Question

A tree stands vertically on a hill side which makes an angle of ${15}^{\circ }$with the horizontal. From a point on the ground 35 m down the hill from the base of tree, the angle of elevation of the top of tree is ${60}^{\circ }$. Find the height of the tree.

Answer 1

Let PAQ be the hill, AB be the tree and PCX be the horizontal. Let P be the point of observation.

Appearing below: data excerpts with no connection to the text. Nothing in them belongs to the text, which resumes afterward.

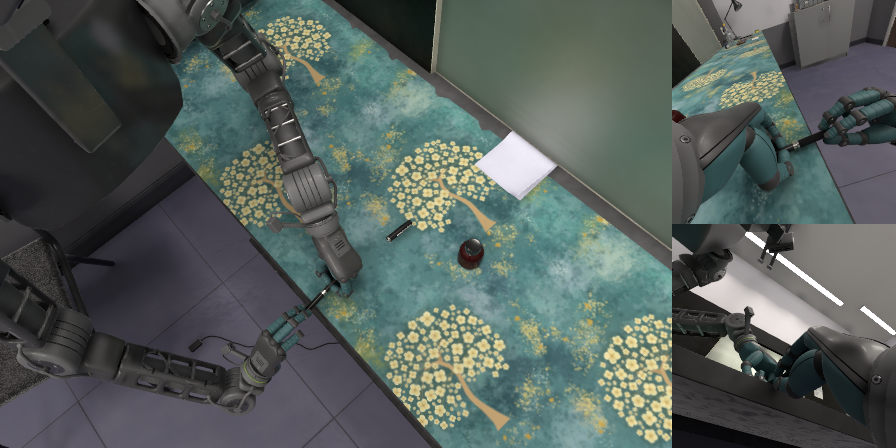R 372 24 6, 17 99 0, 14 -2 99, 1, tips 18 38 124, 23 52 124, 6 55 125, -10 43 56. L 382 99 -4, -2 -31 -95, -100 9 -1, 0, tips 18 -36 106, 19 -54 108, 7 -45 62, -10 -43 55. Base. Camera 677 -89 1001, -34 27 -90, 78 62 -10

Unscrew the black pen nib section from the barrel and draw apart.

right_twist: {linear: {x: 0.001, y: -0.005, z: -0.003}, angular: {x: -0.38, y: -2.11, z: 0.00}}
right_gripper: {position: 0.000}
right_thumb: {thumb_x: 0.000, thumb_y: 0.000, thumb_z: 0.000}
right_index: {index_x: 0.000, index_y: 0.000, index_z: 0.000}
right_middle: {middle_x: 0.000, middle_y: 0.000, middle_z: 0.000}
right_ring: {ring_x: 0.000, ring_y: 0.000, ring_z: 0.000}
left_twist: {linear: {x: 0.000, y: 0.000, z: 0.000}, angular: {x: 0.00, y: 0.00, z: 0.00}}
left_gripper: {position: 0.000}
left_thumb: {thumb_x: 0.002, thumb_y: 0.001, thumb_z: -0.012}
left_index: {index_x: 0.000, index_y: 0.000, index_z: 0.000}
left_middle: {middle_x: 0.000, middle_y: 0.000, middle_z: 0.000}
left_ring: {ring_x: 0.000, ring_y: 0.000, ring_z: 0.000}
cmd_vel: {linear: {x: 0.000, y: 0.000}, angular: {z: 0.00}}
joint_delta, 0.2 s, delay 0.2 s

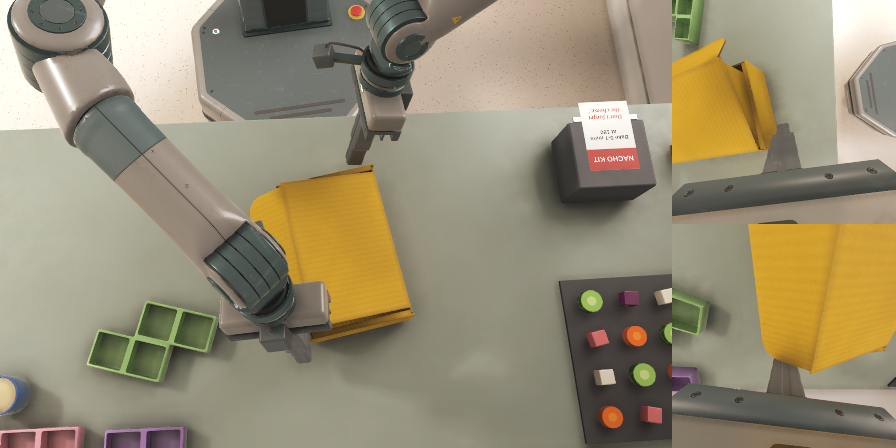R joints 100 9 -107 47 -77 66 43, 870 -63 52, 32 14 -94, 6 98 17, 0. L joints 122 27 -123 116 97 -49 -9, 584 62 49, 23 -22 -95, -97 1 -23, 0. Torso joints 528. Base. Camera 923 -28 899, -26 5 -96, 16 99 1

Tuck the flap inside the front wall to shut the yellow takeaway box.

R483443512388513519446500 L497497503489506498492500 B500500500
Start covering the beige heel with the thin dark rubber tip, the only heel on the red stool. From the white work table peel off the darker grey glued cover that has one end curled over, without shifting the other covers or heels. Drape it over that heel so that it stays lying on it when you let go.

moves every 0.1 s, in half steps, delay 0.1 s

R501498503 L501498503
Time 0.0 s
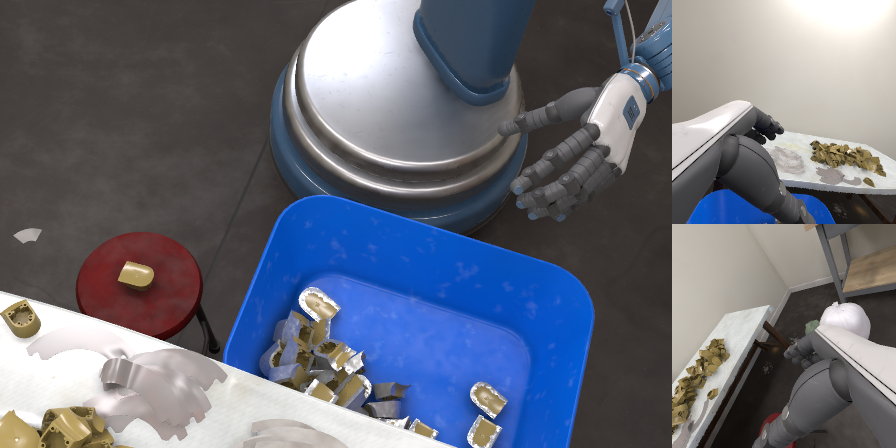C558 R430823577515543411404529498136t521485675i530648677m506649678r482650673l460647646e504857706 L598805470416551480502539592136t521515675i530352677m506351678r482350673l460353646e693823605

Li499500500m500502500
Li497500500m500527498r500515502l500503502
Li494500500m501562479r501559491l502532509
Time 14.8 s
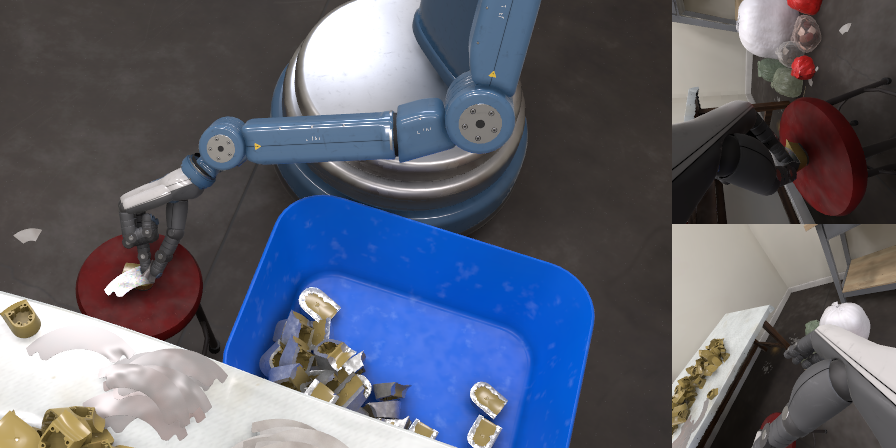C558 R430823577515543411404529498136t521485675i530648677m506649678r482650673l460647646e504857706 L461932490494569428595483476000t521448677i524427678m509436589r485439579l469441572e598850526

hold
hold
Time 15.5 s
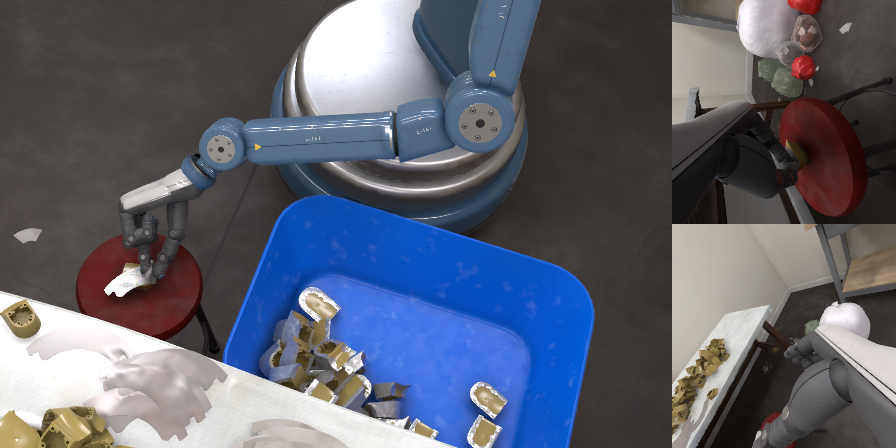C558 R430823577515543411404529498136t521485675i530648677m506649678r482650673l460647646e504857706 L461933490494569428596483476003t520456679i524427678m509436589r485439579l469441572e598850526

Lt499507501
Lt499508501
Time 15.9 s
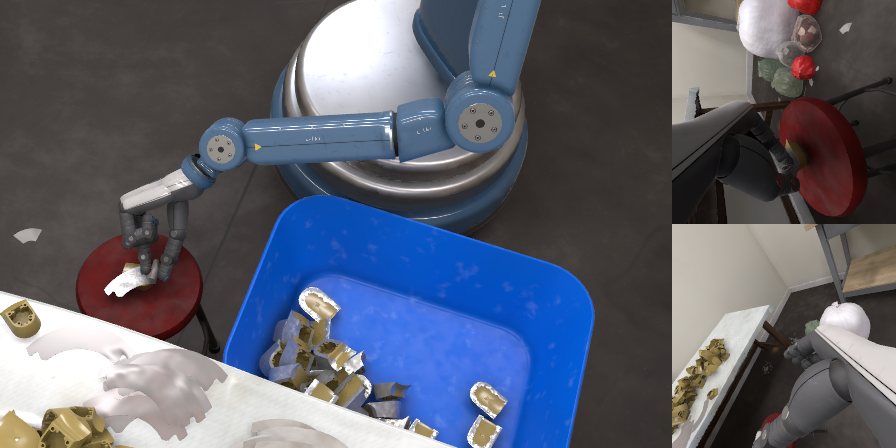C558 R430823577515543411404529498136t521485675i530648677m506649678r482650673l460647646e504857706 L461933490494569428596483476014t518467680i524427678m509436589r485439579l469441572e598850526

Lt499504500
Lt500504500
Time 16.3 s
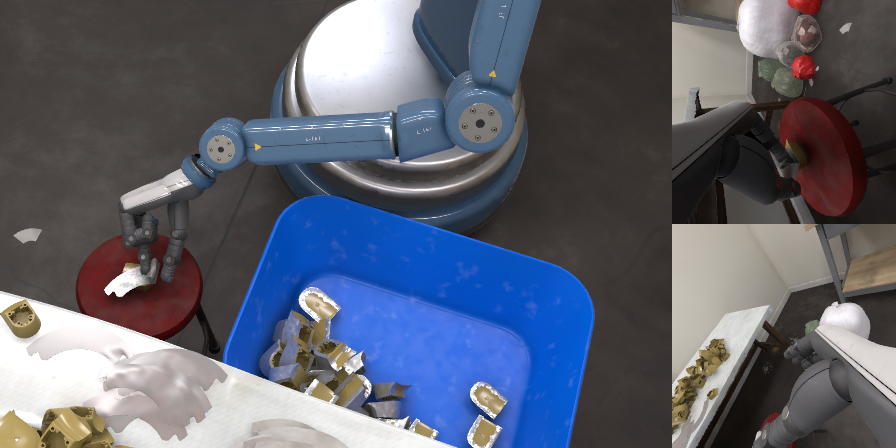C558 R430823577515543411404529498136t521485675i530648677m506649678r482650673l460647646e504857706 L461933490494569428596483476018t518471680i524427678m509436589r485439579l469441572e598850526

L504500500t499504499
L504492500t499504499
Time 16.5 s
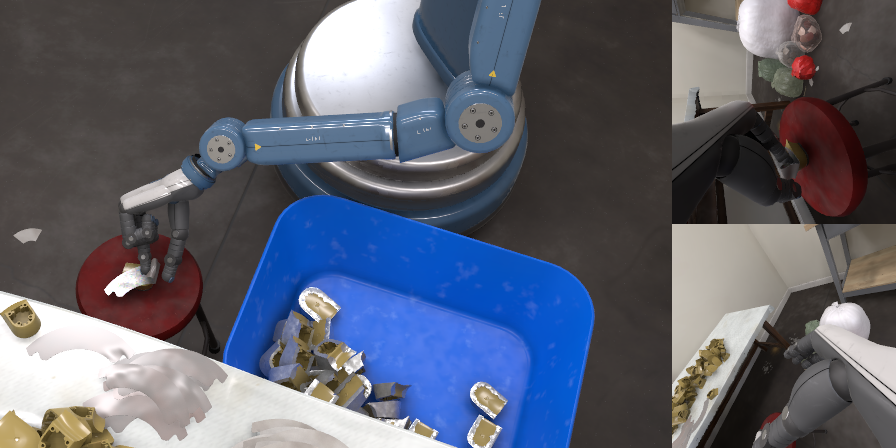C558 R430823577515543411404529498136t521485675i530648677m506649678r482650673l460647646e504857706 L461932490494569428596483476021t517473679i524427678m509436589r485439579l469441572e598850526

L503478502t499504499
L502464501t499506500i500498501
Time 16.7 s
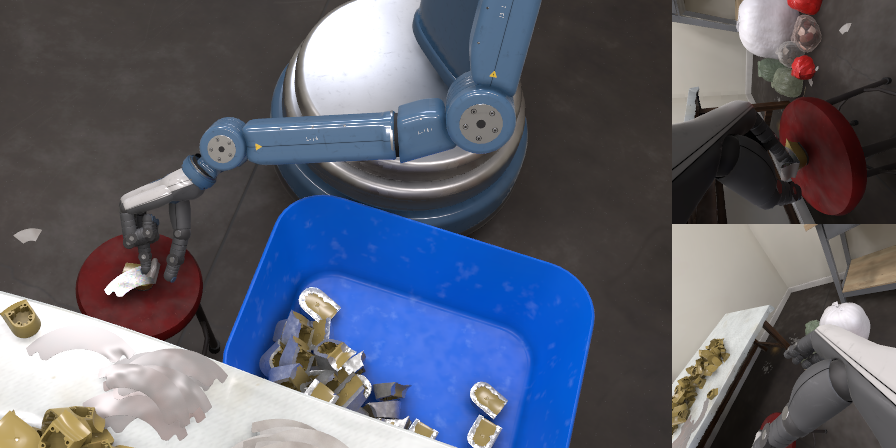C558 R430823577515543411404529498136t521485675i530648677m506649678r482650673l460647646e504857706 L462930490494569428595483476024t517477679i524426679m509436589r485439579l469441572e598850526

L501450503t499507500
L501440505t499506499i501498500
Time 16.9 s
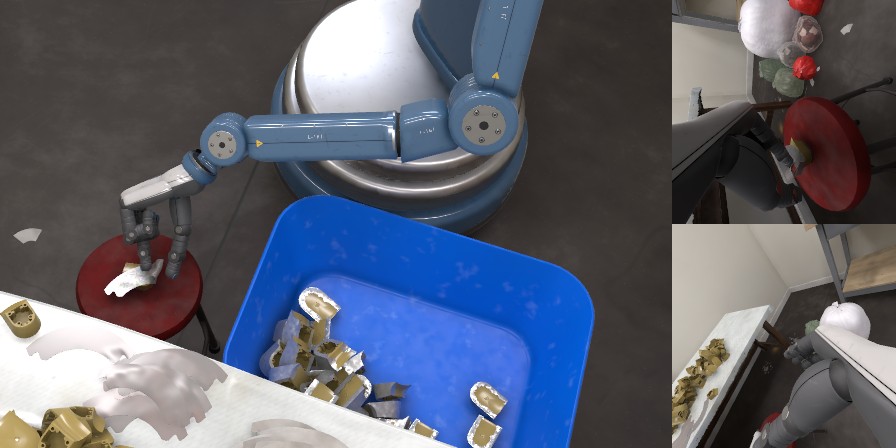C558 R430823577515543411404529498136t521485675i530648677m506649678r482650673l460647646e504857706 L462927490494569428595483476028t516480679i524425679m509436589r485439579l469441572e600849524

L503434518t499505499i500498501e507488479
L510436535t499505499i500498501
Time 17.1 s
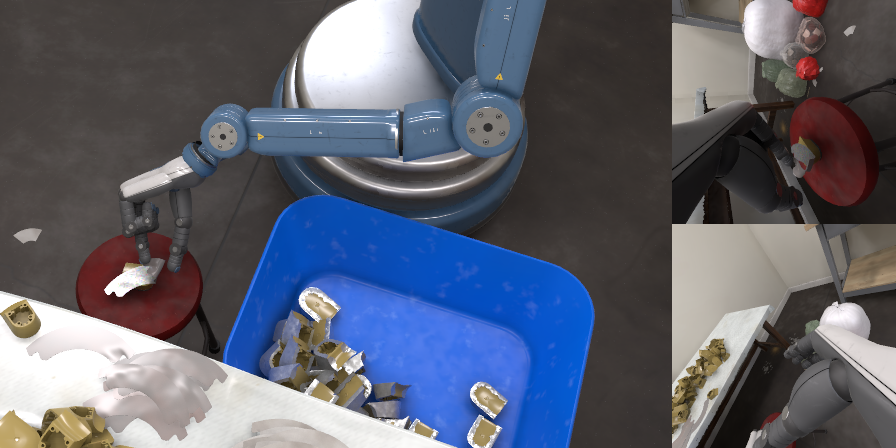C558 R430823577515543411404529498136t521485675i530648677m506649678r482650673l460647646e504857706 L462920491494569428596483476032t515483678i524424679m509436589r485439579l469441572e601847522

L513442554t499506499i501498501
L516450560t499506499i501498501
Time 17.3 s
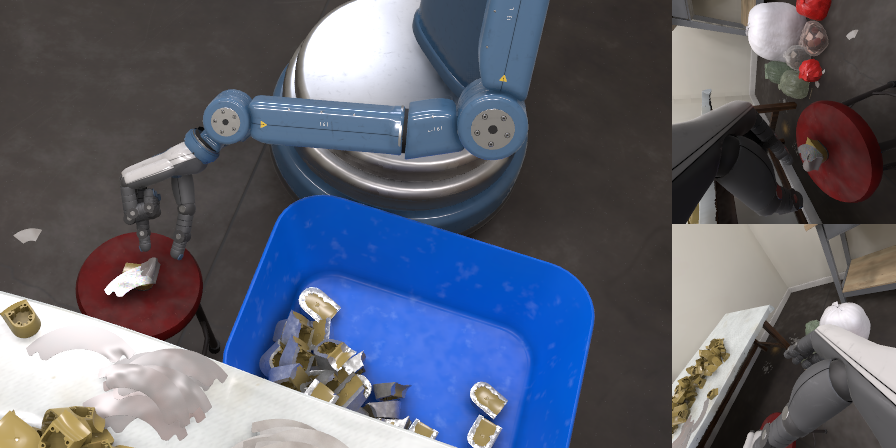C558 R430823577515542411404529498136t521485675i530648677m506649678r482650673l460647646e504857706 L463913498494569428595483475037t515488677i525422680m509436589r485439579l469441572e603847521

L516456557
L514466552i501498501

Produce BA to meet PX at C.

Let AB = h metres.

Then, $\angle XPA={15}^{\circ },PA=35m,$

$\angle CPB={60}^{\circ }and\angle PCA={90}^{\circ }.$

$\therefore \angle APB=({60}^{\circ }-{15}^{\circ })={45}^{\circ }.$

$In\Delta PAC,\angle PAC={180}^{\circ }-({15}^{\circ }+{90}^{\circ })={75}^{\circ }$

$\therefore \angle PAB=({180}^{\circ }-75)={105}^{\circ }$

And, $\angle PBA={180}^{\circ }-({45}^{\circ }+{105}^{\circ })={30}^{\circ }.$

Applying sine rule on $\Delta PAB,$ we get

$\frac{PA}{sin\angle PBA}=\frac{AB}{sin\angle APB}=\frac{35}{sin{30}^{\circ }}=\frac{H}{sin{45}^{\circ }}$

$\therefore 35\times 2=H\times \sqrt{2}\Rightarrow H=35\sqrt{2}m.$

Hence, the height of the trww is $35\sqrt{2}$m.